Using the data profiling tools
The data profiling tools provide new and intuitive ways to clean, transform, and understand data in Power Query Editor. They include:
Column quality
Column distribution
Column profile
To enable the data profiling tools, go to the View tab on the ribbon. In Power Query Desktop, enable the options you want in the Data preview group, as shown in the following image.
In Power Query Online, select Data view, then enable the options you want in the drop-down list.

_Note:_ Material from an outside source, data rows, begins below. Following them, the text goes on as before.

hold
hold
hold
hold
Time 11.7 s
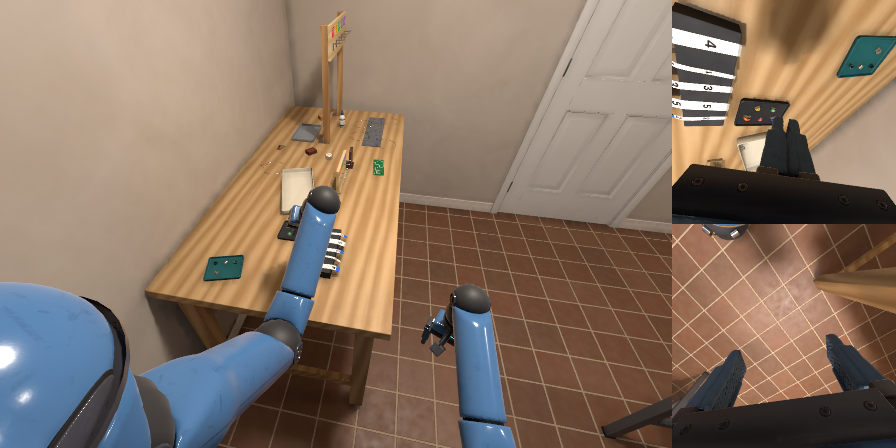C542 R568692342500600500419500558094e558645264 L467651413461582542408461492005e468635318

After you enable the options, you'll see something like the following image in Power Query Editor.
Note
By default, Power Query performs this data profiling over the first 1,000 rows of your data. To have it operate over the entire data set, select the Column profiling based on top 1000 rows message in the lower-left corner of your editor window to change column profiling to Column profiling based on entire data set.
Column quality
The column quality feature labels values in rows in five categories:
Valid, shown in green.
Error, shown in red.
Empty, shown in dark grey.
Unknown, shown in dashed green. Indicates when there are errors in a column, the quality of the remaining data is unknown.
Unexpected error, shown in dashed red.
These indicators are displayed directly underneath the name of the column as part of a small bar chart, as shown in the following image.

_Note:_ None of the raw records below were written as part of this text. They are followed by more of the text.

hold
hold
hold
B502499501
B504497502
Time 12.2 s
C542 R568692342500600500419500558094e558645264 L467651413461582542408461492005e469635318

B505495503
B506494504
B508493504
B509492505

The number of records in each column quality category is also displayed as a percentage.
By hovering over any of the columns, you're presented with the numerical distribution of the quality of values throughout the column. Additionally, selecting the ellipsis button (...) opens some quick action buttons for operations on the values.
Column distribution
This feature provides a set of visuals underneath the names of the columns that showcase the frequency and distribution of the values in each of the columns. The data in these visualizations is sorted in descending order from the value with the highest frequency.
By hovering over the distribution data in any of the columns, you get information about the overall data in the column (with distinct count and unique values). Distinct refers to the overall number of different values in each column. Unique refers to values that only have a single instance in the column. You can also select the ellipsis button and choose from a menu of available operations.
Column profile
This feature provides a more in-depth look at the data in a column. Apart from the column distribution chart, it contains a column statistics chart. This information is displayed underneath the data preview section, as shown in the following image.
Filter by value
You can interact with the value distribution chart on the right side and select any of the bars by hovering over the parts of the chart.
Right-click to display a set of available transformations for that value.
Copy data
In the upper-right corner of both the column statistics and value distribution sections, you can select the ellipsis button (...) to display a Copy shortcut menu. Select it to copy the data displayed in either section to the clipboard.
Group by value
When you select the ellipsis button (...) in the upper-right corner of the value distribution chart, in addition to Copy you can select Group by. This feature groups the values in your chart by a set of available options.
The following image shows a column of product names that are grouped by text length. After the values are grouped in the chart, you can interact with individual values in the chart as described in Filter by value.